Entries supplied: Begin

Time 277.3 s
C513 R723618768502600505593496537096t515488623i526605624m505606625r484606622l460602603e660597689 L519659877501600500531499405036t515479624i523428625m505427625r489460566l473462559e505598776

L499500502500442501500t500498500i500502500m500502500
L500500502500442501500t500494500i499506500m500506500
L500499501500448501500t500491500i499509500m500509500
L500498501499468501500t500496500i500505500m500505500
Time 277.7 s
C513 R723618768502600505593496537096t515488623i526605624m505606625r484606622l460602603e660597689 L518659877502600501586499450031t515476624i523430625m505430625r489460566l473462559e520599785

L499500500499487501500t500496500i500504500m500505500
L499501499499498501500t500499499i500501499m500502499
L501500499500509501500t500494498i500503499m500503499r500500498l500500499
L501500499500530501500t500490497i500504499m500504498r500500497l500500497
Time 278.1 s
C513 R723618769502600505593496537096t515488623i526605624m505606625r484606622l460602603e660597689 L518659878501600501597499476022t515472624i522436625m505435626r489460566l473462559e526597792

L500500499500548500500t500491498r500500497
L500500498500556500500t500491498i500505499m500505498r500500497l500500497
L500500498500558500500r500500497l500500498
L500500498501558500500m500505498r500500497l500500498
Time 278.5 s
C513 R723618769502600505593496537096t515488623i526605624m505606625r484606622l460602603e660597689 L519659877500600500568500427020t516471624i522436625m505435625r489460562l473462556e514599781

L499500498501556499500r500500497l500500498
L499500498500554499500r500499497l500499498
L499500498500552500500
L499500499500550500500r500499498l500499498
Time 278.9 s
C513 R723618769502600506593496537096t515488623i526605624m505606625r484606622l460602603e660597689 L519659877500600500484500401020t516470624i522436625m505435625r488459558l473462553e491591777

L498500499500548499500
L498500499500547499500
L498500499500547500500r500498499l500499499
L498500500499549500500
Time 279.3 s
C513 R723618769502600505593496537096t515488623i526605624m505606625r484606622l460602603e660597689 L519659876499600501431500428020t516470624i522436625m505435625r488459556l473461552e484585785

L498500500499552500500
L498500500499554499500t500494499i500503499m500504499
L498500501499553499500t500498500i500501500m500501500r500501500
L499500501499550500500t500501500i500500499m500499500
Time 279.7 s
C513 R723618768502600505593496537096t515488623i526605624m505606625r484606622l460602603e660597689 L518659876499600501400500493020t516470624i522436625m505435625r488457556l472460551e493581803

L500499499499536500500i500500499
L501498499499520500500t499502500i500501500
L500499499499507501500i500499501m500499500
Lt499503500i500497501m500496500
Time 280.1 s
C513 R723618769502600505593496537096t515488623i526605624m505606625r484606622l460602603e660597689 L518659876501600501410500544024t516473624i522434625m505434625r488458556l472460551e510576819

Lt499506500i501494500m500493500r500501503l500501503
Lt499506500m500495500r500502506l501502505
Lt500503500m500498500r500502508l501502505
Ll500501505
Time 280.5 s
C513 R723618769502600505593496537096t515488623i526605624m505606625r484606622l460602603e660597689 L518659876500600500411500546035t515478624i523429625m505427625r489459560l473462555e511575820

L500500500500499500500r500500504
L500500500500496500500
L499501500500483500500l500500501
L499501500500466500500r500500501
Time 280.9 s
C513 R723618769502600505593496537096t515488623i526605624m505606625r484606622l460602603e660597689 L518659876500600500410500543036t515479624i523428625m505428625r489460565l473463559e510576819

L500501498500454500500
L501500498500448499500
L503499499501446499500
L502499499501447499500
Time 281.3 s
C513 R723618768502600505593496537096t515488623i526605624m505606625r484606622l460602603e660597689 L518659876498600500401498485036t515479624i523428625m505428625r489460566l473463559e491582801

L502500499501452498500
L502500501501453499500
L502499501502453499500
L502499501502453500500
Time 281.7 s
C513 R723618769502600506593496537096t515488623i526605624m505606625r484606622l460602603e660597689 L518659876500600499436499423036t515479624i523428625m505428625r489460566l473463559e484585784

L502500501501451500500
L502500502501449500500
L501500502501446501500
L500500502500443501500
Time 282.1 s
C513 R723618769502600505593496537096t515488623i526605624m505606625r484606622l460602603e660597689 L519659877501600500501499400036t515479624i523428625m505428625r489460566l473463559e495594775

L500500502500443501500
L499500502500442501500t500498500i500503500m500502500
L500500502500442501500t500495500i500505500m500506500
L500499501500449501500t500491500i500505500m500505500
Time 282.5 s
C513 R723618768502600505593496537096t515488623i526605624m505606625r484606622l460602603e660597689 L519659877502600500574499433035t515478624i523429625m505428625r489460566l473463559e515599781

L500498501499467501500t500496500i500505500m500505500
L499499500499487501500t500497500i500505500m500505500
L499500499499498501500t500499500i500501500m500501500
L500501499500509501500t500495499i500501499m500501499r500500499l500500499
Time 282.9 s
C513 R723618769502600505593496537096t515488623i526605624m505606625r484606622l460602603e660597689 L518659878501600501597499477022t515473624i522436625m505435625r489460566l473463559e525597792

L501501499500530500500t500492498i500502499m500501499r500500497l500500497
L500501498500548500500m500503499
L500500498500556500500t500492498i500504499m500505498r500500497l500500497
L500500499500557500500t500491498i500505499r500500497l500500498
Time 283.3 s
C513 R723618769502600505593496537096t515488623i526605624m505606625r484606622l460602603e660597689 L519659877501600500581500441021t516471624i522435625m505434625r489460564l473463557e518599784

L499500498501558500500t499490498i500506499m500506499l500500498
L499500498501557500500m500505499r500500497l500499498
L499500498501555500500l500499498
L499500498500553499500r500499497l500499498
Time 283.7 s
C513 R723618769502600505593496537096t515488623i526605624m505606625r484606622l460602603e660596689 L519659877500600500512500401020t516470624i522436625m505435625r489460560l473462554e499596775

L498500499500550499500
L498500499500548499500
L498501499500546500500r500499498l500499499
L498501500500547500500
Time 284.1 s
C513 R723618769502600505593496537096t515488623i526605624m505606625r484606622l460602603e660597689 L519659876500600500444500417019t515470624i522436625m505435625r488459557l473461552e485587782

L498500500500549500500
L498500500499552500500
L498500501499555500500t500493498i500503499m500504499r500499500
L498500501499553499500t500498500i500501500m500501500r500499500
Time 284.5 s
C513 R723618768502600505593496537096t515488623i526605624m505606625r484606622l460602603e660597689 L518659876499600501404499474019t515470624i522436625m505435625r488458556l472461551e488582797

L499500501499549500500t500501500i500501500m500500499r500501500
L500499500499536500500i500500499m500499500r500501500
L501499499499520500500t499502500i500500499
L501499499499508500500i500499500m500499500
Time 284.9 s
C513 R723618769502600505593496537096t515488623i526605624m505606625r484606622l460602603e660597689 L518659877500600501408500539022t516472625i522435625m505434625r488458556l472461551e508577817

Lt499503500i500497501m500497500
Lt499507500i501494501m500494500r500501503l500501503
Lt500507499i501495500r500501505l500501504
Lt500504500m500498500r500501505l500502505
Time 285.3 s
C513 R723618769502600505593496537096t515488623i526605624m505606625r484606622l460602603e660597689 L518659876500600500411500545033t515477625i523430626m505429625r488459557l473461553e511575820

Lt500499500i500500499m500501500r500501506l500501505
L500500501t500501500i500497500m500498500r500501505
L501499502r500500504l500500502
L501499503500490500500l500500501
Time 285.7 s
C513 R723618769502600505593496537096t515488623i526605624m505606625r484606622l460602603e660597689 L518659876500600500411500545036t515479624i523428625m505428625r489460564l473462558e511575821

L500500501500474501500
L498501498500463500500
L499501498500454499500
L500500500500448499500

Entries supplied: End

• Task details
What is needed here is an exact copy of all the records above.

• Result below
Time 277.3 s
C513 R723618768502600505593496537096t515488623i526605624m505606625r484606622l460602603e660597689 L519659877501600500531499405036t515479624i523428625m505427625r489460566l473462559e505598776

L499500502500442501500t500498500i500502500m500502500
L500500502500442501500t500494500i499506500m500506500
L500499501500448501500t500491500i499509500m500509500
L500498501499468501500t500496500i500505500m500505500
Time 277.7 s
C513 R723618768502600505593496537096t515488623i526605624m505606625r484606622l460602603e660597689 L518659877502600501586499450031t515476624i523430625m505430625r489460566l473462559e520599785

L499500500499487501500t500496500i500504500m500505500
L499501499499498501500t500499499i500501499m500502499
L501500499500509501500t500494498i500503499m500503499r500500498l500500499
L501500499500530501500t500490497i500504499m500504498r500500497l500500497
Time 278.1 s
C513 R723618769502600505593496537096t515488623i526605624m505606625r484606622l460602603e660597689 L518659878501600501597499476022t515472624i522436625m505435626r489460566l473462559e526597792

L500500499500548500500t500491498r500500497
L500500498500556500500t500491498i500505499m500505498r500500497l500500497
L500500498500558500500r500500497l500500498
L500500498501558500500m500505498r500500497l500500498
Time 278.5 s
C513 R723618769502600505593496537096t515488623i526605624m505606625r484606622l460602603e660597689 L519659877500600500568500427020t516471624i522436625m505435625r489460562l473462556e514599781

L499500498501556499500r500500497l500500498
L499500498500554499500r500499497l500499498
L499500498500552500500
L499500499500550500500r500499498l500499498
Time 278.9 s
C513 R723618769502600506593496537096t515488623i526605624m505606625r484606622l460602603e660597689 L519659877500600500484500401020t516470624i522436625m505435625r488459558l473462553e491591777

L498500499500548499500
L498500499500547499500
L498500499500547500500r500498499l500499499
L498500500499549500500
Time 279.3 s
C513 R723618769502600505593496537096t515488623i526605624m505606625r484606622l460602603e660597689 L519659876499600501431500428020t516470624i522436625m505435625r488459556l473461552e484585785

L498500500499552500500
L498500500499554499500t500494499i500503499m500504499
L498500501499553499500t500498500i500501500m500501500r500501500
L499500501499550500500t500501500i500500499m500499500
Time 279.7 s
C513 R723618768502600505593496537096t515488623i526605624m505606625r484606622l460602603e660597689 L518659876499600501400500493020t516470624i522436625m505435625r488457556l472460551e493581803

L500499499499536500500i500500499
L501498499499520500500t499502500i500501500
L500499499499507501500i500499501m500499500
Lt499503500i500497501m500496500
Time 280.1 s
C513 R723618769502600505593496537096t515488623i526605624m505606625r484606622l460602603e660597689 L518659876501600501410500544024t516473624i522434625m505434625r488458556l472460551e510576819

Lt499506500i501494500m500493500r500501503l500501503
Lt499506500m500495500r500502506l501502505
Lt500503500m500498500r500502508l501502505
Ll500501505
Time 280.5 s
C513 R723618769502600505593496537096t515488623i526605624m505606625r484606622l460602603e660597689 L518659876500600500411500546035t515478624i523429625m505427625r489459560l473462555e511575820

L500500500500499500500r500500504
L500500500500496500500
L499501500500483500500l500500501
L499501500500466500500r500500501
Time 280.9 s
C513 R723618769502600505593496537096t515488623i526605624m505606625r484606622l460602603e660597689 L518659876500600500410500543036t515479624i523428625m505428625r489460565l473463559e510576819

L500501498500454500500
L501500498500448499500
L503499499501446499500
L502499499501447499500
Time 281.3 s
C513 R723618768502600505593496537096t515488623i526605624m505606625r484606622l460602603e660597689 L518659876498600500401498485036t515479624i523428625m505428625r489460566l473463559e491582801

L502500499501452498500
L502500501501453499500
L502499501502453499500
L502499501502453500500
Time 281.7 s
C513 R723618769502600506593496537096t515488623i526605624m505606625r484606622l460602603e660597689 L518659876500600499436499423036t515479624i523428625m505428625r489460566l473463559e484585784

L502500501501451500500
L502500502501449500500
L501500502501446501500
L500500502500443501500
Time 282.1 s
C513 R723618769502600505593496537096t515488623i526605624m505606625r484606622l460602603e660597689 L519659877501600500501499400036t515479624i523428625m505428625r489460566l473463559e495594775

L500500502500443501500
L499500502500442501500t500498500i500503500m500502500
L500500502500442501500t500495500i500505500m500506500
L500499501500449501500t500491500i500505500m500505500
Time 282.5 s
C513 R723618768502600505593496537096t515488623i526605624m505606625r484606622l460602603e660597689 L519659877502600500574499433035t515478624i523429625m505428625r489460566l473463559e515599781

L500498501499467501500t500496500i500505500m500505500
L499499500499487501500t500497500i500505500m500505500
L499500499499498501500t500499500i500501500m500501500
L500501499500509501500t500495499i500501499m500501499r500500499l500500499
Time 282.9 s
C513 R723618769502600505593496537096t515488623i526605624m505606625r484606622l460602603e660597689 L518659878501600501597499477022t515473624i522436625m505435625r489460566l473463559e525597792

L501501499500530500500t500492498i500502499m500501499r500500497l500500497
L500501498500548500500m500503499
L500500498500556500500t500492498i500504499m500505498r500500497l500500497
L500500499500557500500t500491498i500505499r500500497l500500498
Time 283.3 s
C513 R723618769502600505593496537096t515488623i526605624m505606625r484606622l460602603e660597689 L519659877501600500581500441021t516471624i522435625m505434625r489460564l473463557e518599784

L499500498501558500500t499490498i500506499m500506499l500500498
L499500498501557500500m500505499r500500497l500499498
L499500498501555500500l500499498
L499500498500553499500r500499497l500499498
Time 283.7 s
C513 R723618769502600505593496537096t515488623i526605624m505606625r484606622l460602603e660596689 L519659877500600500512500401020t516470624i522436625m505435625r489460560l473462554e499596775

L498500499500550499500
L498500499500548499500
L498501499500546500500r500499498l500499499
L498501500500547500500
Time 284.1 s
C513 R723618769502600505593496537096t515488623i526605624m505606625r484606622l460602603e660597689 L519659876500600500444500417019t515470624i522436625m505435625r488459557l473461552e485587782

L498500500500549500500
L498500500499552500500
L498500501499555500500t500493498i500503499m500504499r500499500
L498500501499553499500t500498500i500501500m500501500r500499500
Time 284.5 s
C513 R723618768502600505593496537096t515488623i526605624m505606625r484606622l460602603e660597689 L518659876499600501404499474019t515470624i522436625m505435625r488458556l472461551e488582797

L499500501499549500500t500501500i500501500m500500499r500501500
L500499500499536500500i500500499m500499500r500501500
L501499499499520500500t499502500i500500499
L501499499499508500500i500499500m500499500
Time 284.9 s
C513 R723618769502600505593496537096t515488623i526605624m505606625r484606622l460602603e660597689 L518659877500600501408500539022t516472625i522435625m505434625r488458556l472461551e508577817

Lt499503500i500497501m500497500
Lt499507500i501494501m500494500r500501503l500501503
Lt500507499i501495500r500501505l500501504
Lt500504500m500498500r500501505l500502505
Time 285.3 s
C513 R723618769502600505593496537096t515488623i526605624m505606625r484606622l460602603e660597689 L518659876500600500411500545033t515477625i523430626m505429625r488459557l473461553e511575820

Lt500499500i500500499m500501500r500501506l500501505
L500500501t500501500i500497500m500498500r500501505
L501499502r500500504l500500502
L501499503500490500500l500500501
Time 285.7 s
C513 R723618769502600505593496537096t515488623i526605624m505606625r484606622l460602603e660597689 L518659876500600500411500545036t515479624i523428625m505428625r489460564l473462558e511575821

L500500501500474501500
L498501498500463500500
L499501498500454499500
L500500500500448499500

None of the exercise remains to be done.